According to OpenAI's evals framework documentation, evals offer "a framework for evaluating LLMs or systems built using LLMs" and include "an existing registry of evals to test different dimensions" of models [1]. These evaluation frameworks allow engineers to:

  • Compare different models objectively
  • Measure performance improvements over time
  • Identify strengths and weaknesses in specific capabilities
  • Create custom benchmarks aligned with business goals

The Business Case for Rigorous Evals

Why should engineering teams invest time in building robust evaluation frameworks?
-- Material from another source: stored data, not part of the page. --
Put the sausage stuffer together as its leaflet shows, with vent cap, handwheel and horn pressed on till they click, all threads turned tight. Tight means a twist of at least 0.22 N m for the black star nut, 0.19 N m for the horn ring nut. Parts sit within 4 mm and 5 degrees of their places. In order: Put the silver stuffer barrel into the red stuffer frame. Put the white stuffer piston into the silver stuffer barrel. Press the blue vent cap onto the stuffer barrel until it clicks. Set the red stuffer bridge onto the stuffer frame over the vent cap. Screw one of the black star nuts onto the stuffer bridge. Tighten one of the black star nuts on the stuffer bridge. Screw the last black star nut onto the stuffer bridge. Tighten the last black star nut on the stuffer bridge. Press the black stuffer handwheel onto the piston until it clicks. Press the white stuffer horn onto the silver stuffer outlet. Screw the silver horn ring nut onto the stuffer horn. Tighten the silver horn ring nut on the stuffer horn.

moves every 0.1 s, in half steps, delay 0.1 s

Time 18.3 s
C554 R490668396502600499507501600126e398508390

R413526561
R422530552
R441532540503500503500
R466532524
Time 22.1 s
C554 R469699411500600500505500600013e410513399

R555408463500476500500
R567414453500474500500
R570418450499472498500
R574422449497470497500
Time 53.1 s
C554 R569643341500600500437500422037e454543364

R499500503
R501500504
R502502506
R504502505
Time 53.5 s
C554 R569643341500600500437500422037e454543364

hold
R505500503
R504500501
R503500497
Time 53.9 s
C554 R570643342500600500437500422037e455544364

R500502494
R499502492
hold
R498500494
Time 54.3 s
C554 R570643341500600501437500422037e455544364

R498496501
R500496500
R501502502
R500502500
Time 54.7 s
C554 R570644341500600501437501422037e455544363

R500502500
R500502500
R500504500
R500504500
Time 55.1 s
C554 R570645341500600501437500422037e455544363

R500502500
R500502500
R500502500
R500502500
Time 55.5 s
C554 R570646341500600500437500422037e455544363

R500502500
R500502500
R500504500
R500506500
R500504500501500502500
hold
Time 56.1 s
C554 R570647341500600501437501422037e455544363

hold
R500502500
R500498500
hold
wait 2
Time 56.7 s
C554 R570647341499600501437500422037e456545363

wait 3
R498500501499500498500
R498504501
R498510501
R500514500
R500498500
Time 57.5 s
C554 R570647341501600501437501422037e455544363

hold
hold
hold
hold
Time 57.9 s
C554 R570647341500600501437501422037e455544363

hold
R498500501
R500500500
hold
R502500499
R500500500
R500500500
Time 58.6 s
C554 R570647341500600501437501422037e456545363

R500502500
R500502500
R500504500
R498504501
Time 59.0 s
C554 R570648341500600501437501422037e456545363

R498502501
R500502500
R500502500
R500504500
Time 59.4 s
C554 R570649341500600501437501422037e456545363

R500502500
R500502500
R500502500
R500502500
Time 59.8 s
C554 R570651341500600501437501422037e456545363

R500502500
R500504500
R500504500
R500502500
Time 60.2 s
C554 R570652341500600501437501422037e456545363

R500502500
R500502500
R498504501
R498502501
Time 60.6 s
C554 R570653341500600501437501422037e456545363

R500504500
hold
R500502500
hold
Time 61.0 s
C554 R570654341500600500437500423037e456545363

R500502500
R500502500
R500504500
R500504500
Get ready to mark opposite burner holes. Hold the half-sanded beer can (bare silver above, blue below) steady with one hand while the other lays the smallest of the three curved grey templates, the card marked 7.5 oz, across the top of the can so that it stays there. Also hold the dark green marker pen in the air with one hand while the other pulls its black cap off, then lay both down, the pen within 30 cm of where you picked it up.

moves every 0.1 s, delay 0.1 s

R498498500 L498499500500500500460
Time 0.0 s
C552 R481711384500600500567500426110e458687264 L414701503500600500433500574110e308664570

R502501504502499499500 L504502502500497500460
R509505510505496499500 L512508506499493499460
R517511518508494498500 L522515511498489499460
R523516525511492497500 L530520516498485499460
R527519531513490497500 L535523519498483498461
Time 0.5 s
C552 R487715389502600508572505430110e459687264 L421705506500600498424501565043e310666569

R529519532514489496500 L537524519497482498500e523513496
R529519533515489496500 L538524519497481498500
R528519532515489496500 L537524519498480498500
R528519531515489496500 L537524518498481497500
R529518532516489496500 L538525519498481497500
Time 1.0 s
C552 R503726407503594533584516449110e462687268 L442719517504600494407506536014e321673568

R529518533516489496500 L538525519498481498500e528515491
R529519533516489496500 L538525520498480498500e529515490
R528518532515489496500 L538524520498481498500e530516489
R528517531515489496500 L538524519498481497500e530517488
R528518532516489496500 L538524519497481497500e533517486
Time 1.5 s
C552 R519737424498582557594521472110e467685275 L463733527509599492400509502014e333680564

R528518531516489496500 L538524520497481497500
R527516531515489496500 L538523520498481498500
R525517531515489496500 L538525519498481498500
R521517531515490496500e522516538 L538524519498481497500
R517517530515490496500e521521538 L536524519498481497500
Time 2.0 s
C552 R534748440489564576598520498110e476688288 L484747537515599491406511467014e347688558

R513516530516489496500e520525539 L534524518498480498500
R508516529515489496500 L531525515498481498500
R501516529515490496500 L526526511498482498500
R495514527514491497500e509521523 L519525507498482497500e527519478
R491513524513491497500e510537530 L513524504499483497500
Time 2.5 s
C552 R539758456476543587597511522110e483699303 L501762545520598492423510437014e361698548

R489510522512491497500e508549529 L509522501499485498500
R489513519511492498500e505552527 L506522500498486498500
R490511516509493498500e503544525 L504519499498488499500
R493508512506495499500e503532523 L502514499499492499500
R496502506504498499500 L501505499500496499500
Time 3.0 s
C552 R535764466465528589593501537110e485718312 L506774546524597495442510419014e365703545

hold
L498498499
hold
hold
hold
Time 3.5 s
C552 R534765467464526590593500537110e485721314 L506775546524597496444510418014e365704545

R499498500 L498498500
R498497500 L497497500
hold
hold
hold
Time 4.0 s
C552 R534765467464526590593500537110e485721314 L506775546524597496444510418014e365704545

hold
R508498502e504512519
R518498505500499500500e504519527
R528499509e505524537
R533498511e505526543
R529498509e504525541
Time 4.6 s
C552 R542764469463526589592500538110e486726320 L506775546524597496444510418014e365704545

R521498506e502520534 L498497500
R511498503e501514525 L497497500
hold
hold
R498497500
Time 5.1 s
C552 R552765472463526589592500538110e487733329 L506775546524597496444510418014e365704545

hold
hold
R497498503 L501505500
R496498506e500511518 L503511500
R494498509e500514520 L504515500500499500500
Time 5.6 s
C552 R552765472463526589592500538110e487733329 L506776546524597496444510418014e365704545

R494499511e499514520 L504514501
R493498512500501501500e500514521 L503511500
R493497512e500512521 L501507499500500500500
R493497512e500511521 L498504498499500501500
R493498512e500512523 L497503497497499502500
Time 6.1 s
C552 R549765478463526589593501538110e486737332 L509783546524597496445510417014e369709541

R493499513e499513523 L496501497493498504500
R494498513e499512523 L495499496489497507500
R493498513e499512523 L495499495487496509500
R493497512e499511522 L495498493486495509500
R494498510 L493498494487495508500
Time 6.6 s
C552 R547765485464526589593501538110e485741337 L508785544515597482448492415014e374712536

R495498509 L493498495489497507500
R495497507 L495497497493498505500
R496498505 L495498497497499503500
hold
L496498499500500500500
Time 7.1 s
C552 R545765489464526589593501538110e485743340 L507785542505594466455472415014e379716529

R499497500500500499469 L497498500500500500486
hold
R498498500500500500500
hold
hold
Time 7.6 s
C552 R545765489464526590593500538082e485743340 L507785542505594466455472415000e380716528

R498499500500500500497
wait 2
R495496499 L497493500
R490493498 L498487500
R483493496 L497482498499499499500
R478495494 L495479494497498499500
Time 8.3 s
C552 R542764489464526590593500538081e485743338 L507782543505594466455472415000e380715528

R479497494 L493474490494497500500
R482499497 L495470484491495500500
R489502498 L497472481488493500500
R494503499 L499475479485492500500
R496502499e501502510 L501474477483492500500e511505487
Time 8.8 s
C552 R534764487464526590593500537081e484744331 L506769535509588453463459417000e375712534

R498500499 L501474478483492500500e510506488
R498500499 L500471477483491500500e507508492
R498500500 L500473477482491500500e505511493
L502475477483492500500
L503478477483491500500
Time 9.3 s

The answer lies in the substantial impact on both performance and cost.

A McKinsey study emphasized that "AI systems lacking transparent evaluation frameworks often fail to achieve anticipated productivity gains" [2]. Without proper evaluation, organizations risk:

  1. Overspending on unnecessarily powerful models
  2. Deploying models that underperform on critical tasks
  3. Missing opportunities to optimize for specific use cases

The "Right-Sizing" Approach: Using Evals for Model Selection

One of the most powerful applications of evals is determining precisely which model is appropriate for each task or subset of tasks. This approach rejects the "one-size-fits-all" mentality in favor of intelligent matching between task complexity and model capability.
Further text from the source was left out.